As shown in the figure, a support member 20 to which moving side rollers 19, 19 are attached is attached to a slat conveyor 1.
A pin 22 that can come into contact with a stopper 21 and a rod 24 that can come into sliding contact with an operating cam 23 are implanted in this support member 20 . The pin 22 and rod 24 are connected to the slat conveyor 1.
The rod 24 is slidably supported by a guide member 25 fixed to the rod 24, and the rod 24 is supported by a spring 26.
According to the protrusion direction, that is, the moving side roller 19
is urged in the direction of contacting the wheel W. Further, a roller 24a that contacts the operating cam 23 is installed at the tip of the rod 24, and the contact with the operating cam 23 causes the movable side roller 19 to move in the backward direction against the spring 26.

According to the above embodiment, the vehicle C is carried into the slat conveyor 1, and the front and rear wheels of the vehicle C are placed on the rotating rollers 4, 4 of the side slip measuring means 3A, 3B. is mounted on the slat conveyor 1 and is moved at the running speed of the slat conveyor 1. Along with this movement, the chain sprocket 17 of the rotating roller 4 engages with the driving chain 6 of the driving means 5, and the rotating roller 4 is rotationally driven, whereby the wheels W of the vehicle C riding on the rotating roller 4 are rotated. Rotate. Along with this rotation, side slip occurs due to toe-in, tire pattern, etc., and the rotating roller 4 moves laterally along the shaft 8 due to the reaction force, and the position sensor 16 detects the amount of movement. The side slip of the front and rear wheels of the vehicle C is measured simultaneously.

Although the present invention is capable of measuring the front and rear wheels at the same time, it is also configured so that side slip of only the front or rear wheels can be measured if necessary. In that case, the operating cam 23 corresponding to the rear wheel or front wheel side slip measuring means 3B or 3A that is not being measured is moved, and the rod 24, which is released from contact with the operating cam 23, is connected to the spring 26. As the wheels move due to the urging force of It is something.

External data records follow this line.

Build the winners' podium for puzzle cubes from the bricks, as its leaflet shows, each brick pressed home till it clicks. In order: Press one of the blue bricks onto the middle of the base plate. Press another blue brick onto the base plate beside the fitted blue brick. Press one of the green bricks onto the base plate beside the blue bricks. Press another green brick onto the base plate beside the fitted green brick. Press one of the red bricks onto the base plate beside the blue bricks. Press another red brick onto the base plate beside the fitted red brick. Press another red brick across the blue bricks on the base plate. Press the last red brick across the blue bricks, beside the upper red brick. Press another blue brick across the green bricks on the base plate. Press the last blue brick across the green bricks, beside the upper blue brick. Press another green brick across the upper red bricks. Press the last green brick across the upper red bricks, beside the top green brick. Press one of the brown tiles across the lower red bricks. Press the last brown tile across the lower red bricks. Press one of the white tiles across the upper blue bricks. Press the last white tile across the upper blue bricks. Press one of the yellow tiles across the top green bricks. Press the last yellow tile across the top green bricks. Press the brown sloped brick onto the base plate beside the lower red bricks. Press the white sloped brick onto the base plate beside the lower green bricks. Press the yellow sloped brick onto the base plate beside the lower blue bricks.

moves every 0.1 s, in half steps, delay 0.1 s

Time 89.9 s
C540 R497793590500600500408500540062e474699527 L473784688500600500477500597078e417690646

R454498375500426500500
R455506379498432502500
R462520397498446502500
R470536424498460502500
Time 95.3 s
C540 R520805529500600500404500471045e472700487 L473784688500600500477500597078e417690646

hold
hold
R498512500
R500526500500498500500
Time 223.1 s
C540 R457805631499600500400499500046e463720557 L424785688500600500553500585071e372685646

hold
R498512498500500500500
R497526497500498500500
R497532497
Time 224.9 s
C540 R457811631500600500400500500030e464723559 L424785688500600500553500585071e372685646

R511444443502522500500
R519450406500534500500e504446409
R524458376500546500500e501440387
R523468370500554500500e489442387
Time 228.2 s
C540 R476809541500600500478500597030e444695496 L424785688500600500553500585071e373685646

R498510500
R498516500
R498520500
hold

The drive means 5 is configured to be able to drive the side slip measuring means 3A for the front wheels and the side slip measuring means 3B for the rear wheels independently, so that the driving speed of the front and rear wheels can be changed or when unnecessary. It may also be stopped.

[Brief explanation of drawings]

Fig. 1 is a schematic plan view showing a side slip measuring device for a vehicle according to an embodiment of the present invention, Fig. 2 is a schematic side view thereof, and Fig. 3 is a detailed side view showing a side slip measuring means partially in section. , Figure 4 is the third
FIG. 5 is a detailed sectional view taken along the line - in FIG. 3. FIG. 5 is a detailed sectional view taken along the line - in FIG. 1... Slut conveyor, 3A, 3B... Side slip measuring means, 4... Rotating roller, 5...
Drive means.

Claims (1)

[Claims] 1 Rotating rollers of rotating roller side slip measuring means for front wheels and rear wheels are installed at intervals corresponding to the wheel base of the vehicle in an endless slat conveyor laid within a certain section, and A driving means for driving the rotating rollers is provided within a specific section where the front wheels and rear wheels are mounted on the rotating rollers, so that side slips of the front wheels and rear wheels can be measured simultaneously on the conveyor. Vehicle side slip measuring device.